Departemen Ketenagakerjaa AS Rabu malam merilis data indeks harga konsumen (IHK) bulan Juli 5,4% secara tahunan. Kinerja bulan sebelumnya juga berada di angka yang sama yang merupakan inflasi tertinggi sejak Agustus 2008. Kendati demikian, secara bulanan kenaikannya hanya 0,5%, lebih lambat dari kenaikan IHK bulan Juni 0,9% secara month-to-month (mtm).

Komponen inflasi inti masih tumbuh tinggi 4,3% secara tahunan dan 0,3% secara bulanan. Angka ini lebih rendah dibandingkan IHK bulan sebelumnya yang naik 4,5% secara tahunan dan 0,9% secara bulanan. Kenaikan inflasi inti pada bulan Juli juga jadi yang terkecil dalam empat bulan terakhir.

Kenaikan harga sejumlah barang juga mulai melambat, khususnya komoditas yang dalam beberapa bulan terakhir naik sangat signifikan. Penjualan truk dan mobil bekas yang mengalami inflasi 10,5% pada bulan Juni, kemudian susut menjadi 0,2%. Penjualan tiket pesawat juga hanya mengalami inflasi tipis 0,1%.

Kondisi ini memberi dukungan terhadap langkah bank sentral AS, The Federal Reserve yang sampai saat ini belum memberikan pernyataannya resmi terkait langkah tapering off atau pengetatan stimulus di tengah kekhawatiran inflasi yang terus melonjak.
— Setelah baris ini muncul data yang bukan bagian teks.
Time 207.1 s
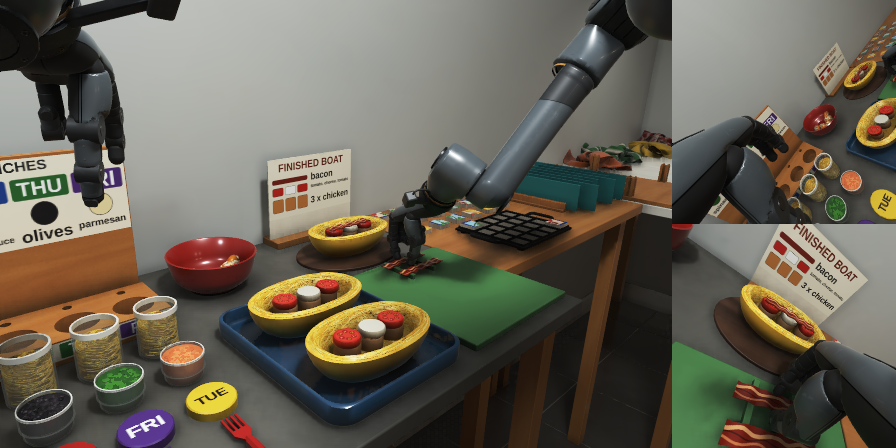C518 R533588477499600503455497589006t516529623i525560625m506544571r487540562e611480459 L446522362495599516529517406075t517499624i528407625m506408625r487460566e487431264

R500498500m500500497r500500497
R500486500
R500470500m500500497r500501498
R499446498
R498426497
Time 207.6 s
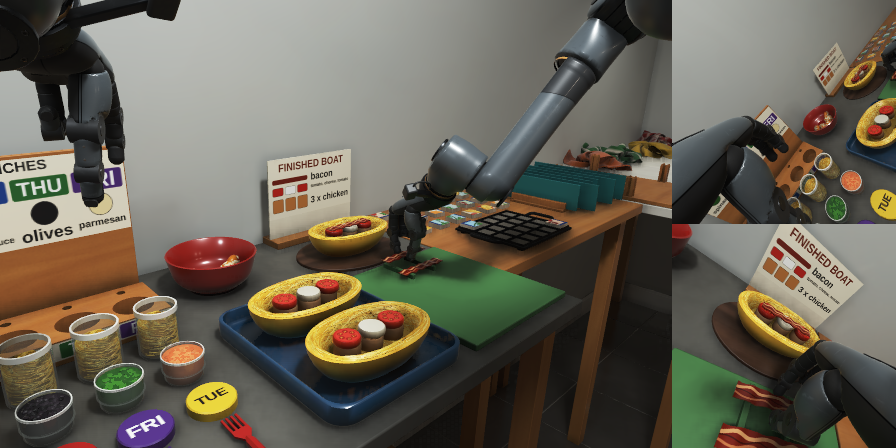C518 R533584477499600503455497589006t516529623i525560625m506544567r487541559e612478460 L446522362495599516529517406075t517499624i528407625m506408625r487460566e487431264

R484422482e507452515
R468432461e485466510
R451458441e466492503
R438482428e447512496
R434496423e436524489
Gubernur Fed Jerome Powell berulang kali meyakinkan pasar bahwa harga akan berangsur normal saat rantai pasok mulai membaik.
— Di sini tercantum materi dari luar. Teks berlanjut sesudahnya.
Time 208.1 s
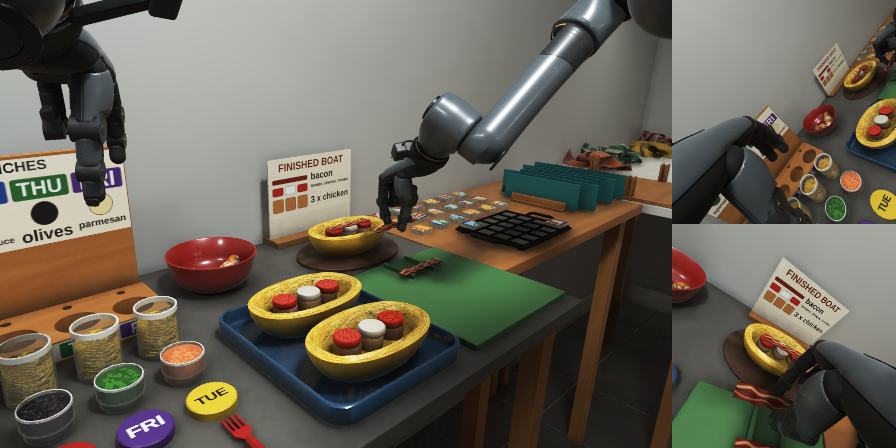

"Rincian rilis data menunjukkan beberapa pelonggaran mobilitas dan kekurangan pasokan telah mendorong kenaikan harga, dan secara tentatif menunjukkan bahwa inflasi telah mencapai puncaknya" tulis kepala strategi di Principal Global Investors Seema Shah seperti dikutip dari CNBC.

Hasil rapat Komite Pasar Terbuka Federal (FOMC) akhir Juli mengumumkan suku bunga The Fed masih ditahan pada level rendah mendekati nol di kisaran 0% hingga 0,25%. Powell dalam keterangan persnya usai rapat mengatakan Fed akan mempertimbangkan kondisi inflasi dan perbaikan ketenagakerjaan sebelum menarik gas untuk tapering off. Kabar dalam dua minggu terakhir juga mulai memberi sinyal pengetatan akan dimulai dengan mengurangi pembelian obligasi pemerintah mulai Oktober, sementara suku bunga rendah hanya akan bertahan hingga akhir tahun depan.

Meskipun kenaikan harga menunjukkan perlambatan pada bulan Juli, tingkat inflasi masih terbilang tinggi di kisaran 5%, jauh di atas target inflasi 2021 The Fed di kisaran 2%. Ariston mengatakan isu tapering berpeluang kembali lagi bila data-data ekonomi AS lainnya terus menunjukkan perbaikan di tengah pandemi.

Di sisi lain, potensi pelemahan masih membayang-bayangi pergerakan rupiah terutama karena kondisi penanaganan pandemi Covid-19 dunia yang belum menunjukkan tanda perbaikan. "Kekhawatiran pasar terhadap pandemi masih berpeluang menahan penguatan nilai tukar aset berisiko." kata Ariston.

Data Worldometer, jumlah penambahan kasus positif dunia pada (11/8) mencapai 700.607 kasus baru, lebih dari dua kali laporan kasus positif pada pertengahan bulan Juni. Kondisi ini bahkan mulai kembali mendekati rekor tertinggi kasus positif harian yang sempat mencapai 900 ribu pada akhir April lalu.